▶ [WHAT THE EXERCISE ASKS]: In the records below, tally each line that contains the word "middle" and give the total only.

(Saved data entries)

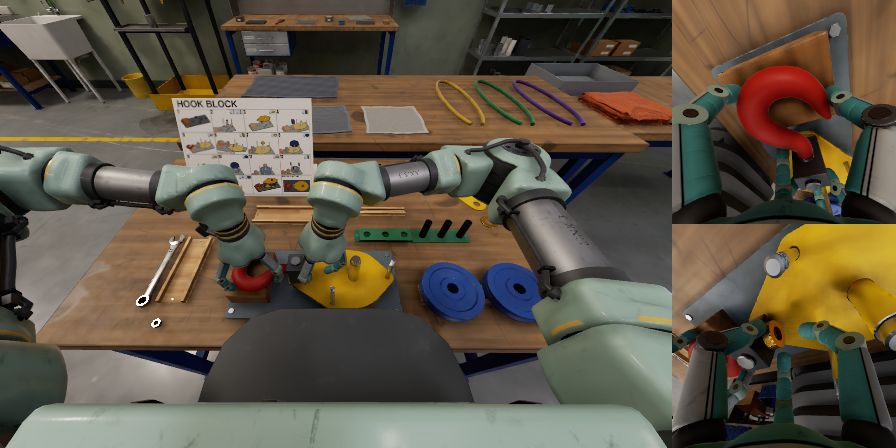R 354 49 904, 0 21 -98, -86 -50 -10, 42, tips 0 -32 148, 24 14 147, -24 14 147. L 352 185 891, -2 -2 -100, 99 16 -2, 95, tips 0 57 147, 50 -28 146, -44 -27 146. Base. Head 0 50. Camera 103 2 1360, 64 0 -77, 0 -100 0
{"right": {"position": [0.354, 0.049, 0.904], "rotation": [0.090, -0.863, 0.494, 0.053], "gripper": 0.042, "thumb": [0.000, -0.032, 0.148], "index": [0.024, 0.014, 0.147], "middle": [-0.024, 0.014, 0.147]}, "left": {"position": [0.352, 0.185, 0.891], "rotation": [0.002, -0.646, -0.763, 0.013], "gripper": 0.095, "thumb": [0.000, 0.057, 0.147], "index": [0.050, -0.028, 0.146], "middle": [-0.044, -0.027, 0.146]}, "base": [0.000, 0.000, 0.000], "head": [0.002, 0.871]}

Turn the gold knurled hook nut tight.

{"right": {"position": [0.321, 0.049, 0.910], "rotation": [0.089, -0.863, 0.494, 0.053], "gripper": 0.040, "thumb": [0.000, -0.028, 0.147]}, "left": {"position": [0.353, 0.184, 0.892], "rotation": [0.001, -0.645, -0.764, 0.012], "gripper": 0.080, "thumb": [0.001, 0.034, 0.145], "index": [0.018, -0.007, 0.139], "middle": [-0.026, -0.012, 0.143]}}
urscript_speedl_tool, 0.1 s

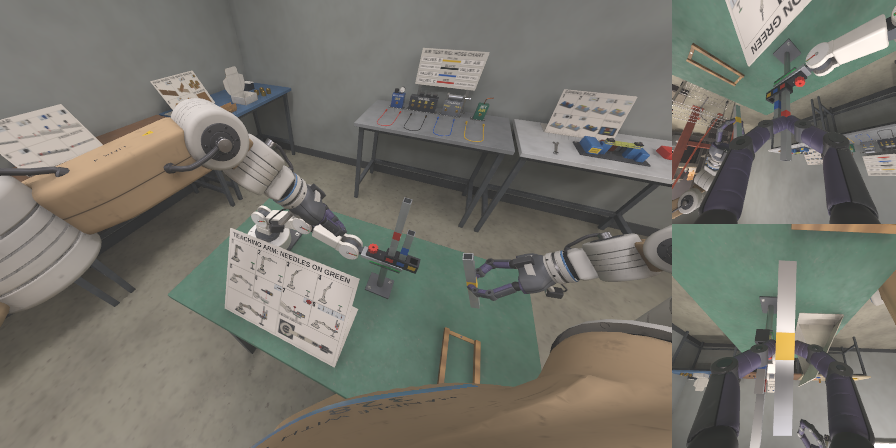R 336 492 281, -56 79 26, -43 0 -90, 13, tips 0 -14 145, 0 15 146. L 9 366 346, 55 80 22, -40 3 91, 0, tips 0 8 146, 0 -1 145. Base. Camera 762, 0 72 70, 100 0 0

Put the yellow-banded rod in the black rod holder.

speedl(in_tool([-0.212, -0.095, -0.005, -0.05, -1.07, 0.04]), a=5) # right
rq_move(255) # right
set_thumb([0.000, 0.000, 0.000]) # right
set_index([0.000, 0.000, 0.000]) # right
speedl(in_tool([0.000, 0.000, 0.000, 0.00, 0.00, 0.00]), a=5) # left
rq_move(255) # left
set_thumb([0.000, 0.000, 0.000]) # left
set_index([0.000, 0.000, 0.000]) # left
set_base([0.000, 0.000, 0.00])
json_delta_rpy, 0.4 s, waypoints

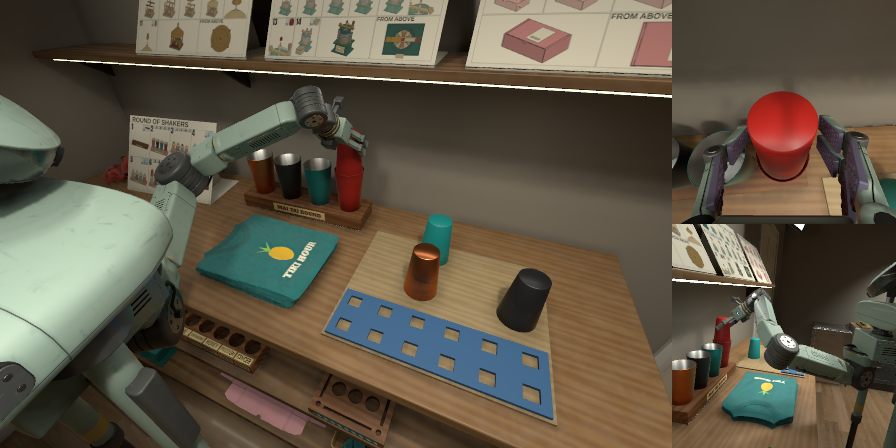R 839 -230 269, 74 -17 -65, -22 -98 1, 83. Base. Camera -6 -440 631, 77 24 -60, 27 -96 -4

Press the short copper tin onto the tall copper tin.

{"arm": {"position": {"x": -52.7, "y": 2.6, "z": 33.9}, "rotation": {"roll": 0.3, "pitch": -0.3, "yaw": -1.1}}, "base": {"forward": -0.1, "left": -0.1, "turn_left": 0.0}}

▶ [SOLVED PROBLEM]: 2